- Born: 1937 (age 88–89) Despot St. Ivan, Kingdom of Yugoslavia
- Citizenship: American
- Writing career
- Notable work: Slavica alphabet

= Rajko Igić =

Serbian scientist and writer (born 1937)

Rajko Igić (born 1937) is a Serbian doctor, scientist, and writer. He is best known for discovery of angiotensin I converting enzyme (ACE) in the retina, the anti-tobacco movement in Yugoslavia, and a variety of non-scientific texts.
Igić is a member of the Academy of Sciences and Arts of Republic of Srpska.

==Early life and education==
Igić was born in The Kingdom of Yugoslavia. He received his M.D. at the University of Belgrade and Ph.D. at the University of Sarajevo.

He was a founding university professor of pharmacology at the University of Tuzla (1978-1992), and the Director of the Department of Scientific, Cultural, and Educational International Exchange for the Republic of Bosnia and Herzegovina (1990-1992), at that time a constituent state of Yugoslavia.

His research career included stints in the United States and centered on the renin–angiotensin system. While at the University of Tuzla in the 1980s, Igić organized an early anti-smoking campaign aimed at the territories of former Yugoslavia.

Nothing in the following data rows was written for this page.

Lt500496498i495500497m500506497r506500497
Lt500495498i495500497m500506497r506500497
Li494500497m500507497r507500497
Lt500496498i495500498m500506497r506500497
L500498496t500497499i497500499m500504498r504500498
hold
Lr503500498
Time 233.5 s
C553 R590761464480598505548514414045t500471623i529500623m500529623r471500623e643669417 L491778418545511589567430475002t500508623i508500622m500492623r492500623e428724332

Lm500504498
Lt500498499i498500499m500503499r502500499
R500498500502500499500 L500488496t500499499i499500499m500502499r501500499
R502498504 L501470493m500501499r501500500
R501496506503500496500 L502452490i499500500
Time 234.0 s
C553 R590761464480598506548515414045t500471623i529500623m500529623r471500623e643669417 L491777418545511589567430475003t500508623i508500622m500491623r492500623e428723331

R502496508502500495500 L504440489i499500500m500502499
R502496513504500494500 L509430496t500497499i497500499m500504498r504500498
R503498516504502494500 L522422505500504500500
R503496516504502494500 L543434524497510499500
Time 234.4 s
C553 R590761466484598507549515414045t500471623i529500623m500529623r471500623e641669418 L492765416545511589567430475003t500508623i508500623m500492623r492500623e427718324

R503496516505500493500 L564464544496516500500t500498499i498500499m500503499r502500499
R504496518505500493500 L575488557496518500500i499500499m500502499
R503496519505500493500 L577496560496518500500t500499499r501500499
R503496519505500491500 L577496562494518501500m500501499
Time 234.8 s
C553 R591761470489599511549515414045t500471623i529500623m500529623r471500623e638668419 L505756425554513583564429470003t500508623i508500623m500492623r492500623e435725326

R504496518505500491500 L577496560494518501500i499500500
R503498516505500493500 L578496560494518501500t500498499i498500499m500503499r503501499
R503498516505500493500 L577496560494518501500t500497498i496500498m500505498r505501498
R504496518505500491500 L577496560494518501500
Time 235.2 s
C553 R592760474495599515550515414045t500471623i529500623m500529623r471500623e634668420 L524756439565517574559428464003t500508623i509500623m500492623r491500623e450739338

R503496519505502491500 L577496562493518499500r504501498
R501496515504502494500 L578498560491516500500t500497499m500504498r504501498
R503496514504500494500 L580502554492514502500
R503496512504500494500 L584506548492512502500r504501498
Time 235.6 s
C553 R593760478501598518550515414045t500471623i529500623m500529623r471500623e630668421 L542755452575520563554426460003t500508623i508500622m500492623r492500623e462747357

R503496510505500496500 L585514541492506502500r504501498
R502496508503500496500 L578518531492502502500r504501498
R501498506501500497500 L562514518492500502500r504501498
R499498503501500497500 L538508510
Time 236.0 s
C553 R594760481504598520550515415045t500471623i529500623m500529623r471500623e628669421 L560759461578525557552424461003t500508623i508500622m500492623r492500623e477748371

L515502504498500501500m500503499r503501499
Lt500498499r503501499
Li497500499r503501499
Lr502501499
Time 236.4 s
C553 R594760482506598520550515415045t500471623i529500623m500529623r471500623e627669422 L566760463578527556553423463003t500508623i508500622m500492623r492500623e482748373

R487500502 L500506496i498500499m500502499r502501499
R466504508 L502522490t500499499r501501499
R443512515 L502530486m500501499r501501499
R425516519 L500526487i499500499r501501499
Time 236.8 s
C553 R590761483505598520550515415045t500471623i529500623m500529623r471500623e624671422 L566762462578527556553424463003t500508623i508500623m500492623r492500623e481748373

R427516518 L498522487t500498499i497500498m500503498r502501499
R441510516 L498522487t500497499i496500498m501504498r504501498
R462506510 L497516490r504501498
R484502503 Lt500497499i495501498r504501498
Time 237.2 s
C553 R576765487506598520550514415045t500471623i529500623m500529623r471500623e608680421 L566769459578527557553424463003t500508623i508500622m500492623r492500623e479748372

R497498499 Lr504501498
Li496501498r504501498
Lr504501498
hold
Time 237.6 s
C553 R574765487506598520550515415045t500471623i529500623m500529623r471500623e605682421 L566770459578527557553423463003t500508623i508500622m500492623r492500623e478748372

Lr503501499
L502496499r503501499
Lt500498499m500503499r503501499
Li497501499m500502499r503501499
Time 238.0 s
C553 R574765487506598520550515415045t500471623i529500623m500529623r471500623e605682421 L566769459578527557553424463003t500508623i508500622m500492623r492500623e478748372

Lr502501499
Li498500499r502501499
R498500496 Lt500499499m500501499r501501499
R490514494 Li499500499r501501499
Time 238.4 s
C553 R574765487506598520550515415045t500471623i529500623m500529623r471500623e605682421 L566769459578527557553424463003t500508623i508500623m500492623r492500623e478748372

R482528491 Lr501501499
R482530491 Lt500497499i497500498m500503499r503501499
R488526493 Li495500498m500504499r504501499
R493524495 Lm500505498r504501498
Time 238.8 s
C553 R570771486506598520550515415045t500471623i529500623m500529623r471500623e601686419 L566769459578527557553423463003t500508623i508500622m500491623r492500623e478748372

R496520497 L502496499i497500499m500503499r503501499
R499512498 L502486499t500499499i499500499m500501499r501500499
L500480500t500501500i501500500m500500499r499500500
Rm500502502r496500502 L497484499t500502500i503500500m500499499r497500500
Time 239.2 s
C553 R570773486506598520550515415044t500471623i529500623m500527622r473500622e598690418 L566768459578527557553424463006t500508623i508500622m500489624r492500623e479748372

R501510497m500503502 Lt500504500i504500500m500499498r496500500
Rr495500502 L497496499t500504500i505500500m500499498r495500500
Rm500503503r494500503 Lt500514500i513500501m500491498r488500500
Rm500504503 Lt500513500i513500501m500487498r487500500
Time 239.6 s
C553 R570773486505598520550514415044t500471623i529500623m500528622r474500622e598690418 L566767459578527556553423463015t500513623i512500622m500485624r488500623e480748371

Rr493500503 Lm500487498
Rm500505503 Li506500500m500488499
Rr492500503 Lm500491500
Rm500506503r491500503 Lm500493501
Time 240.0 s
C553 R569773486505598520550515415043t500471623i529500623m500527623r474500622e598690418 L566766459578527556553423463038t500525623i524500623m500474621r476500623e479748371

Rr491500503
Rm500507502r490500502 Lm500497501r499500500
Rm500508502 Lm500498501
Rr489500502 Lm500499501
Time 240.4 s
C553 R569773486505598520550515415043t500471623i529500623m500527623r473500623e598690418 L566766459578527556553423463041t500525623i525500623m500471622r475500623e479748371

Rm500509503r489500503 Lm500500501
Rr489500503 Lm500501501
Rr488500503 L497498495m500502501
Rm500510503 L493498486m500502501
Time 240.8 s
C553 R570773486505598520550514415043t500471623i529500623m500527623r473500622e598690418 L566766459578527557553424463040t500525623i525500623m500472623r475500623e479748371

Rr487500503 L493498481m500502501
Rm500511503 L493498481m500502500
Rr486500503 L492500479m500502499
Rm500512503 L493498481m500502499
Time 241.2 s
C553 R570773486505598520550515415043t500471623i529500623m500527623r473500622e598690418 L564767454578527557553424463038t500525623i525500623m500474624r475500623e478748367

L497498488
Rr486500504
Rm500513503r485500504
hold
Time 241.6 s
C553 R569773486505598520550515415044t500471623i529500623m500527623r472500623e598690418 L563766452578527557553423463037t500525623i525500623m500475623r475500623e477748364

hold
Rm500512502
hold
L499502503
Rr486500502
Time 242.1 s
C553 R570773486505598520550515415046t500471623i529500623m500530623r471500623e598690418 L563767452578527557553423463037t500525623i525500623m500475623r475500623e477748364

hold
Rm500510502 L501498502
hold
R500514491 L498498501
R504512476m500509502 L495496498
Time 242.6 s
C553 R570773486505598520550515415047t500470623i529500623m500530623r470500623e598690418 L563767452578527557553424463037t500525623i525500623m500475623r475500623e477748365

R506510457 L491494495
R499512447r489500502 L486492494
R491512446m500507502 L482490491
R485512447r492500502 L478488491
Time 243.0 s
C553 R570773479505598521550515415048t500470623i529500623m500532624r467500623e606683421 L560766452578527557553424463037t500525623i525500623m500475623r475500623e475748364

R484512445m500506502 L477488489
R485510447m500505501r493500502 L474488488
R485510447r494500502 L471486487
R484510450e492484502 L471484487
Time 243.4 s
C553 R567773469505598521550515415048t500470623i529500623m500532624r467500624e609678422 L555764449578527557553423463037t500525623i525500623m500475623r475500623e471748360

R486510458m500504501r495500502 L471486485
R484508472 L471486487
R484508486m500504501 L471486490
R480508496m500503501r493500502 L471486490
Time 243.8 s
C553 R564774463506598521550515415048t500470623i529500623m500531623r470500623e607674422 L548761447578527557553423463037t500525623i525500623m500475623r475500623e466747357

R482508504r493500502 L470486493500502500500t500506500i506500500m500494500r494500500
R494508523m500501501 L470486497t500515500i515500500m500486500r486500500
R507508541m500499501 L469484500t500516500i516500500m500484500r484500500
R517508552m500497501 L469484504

An experimental alphabet called "Slavica", fusing Latin and Cyrillic, was devised by linguistic amateur Rajko Igić in 1986 and published in his 1987 book Nova slovarica in a quixotic attempt to mend the linguistic differences and ambiguities between the two alphabets, carefully avoiding graphemes that look alike and following the principle of "one sound, one letter" already accomplished by the Cyrillic alphabet.

He was, until retirement in 2007, a senior scientist in the Department of Anesthesiology and Pain Management at Cook County Hospital. Since then, Igić published several poetry books in English and Serbian.

==Work==
=== Books ===
- Igić R. Osnovi farmakografije. Sarajevo, Svjetlost, 1978.
- Igić R. Nova Slovarica. Tuzla, Univerzal, 1987.
- Igić R. Osnovi gerijatrije. Sombor, Fondacija, 2019.

=== Notable scientific papers ===
- Igić R, Erdos EG, Yeh HS, Sorells K, Nakajima T. Angiotensin I converting enzyme of the lung. Circulation Research 1972;30-31:51-61.
- Igić R, Robinson CJG, Erdos EG. Angiotensin I converting enzyme in the choroid plexus and in the retina. Sixth International Congress of Pharmacology. Helsinki, 1975, Abstract 408.
- Igic R, Robinson CJG, Erdos EG. Angiotensin I converting enzyme activity in the choroid plexus and in the retina. In: Buckley JP, Ferrario CM, eds. Central actions of angiotensin and related hormones. New York: Pergamon Press, 1977; pp23-27.
- Igić R., Robinson CJG, Milošević Ž, Wilson C, Erdos EG. Activity of renin and angiotensin converting enzyme in retina and ciliary body. (In Serbo-Croatian). Liječnički Vjesnik 1977; 99:482-4.
- Igić R. Four decades of ocular renin-angiotensin and kallikrein-kinin systems (1977-2017). Experimental Eye Research 2018; 166:74-83.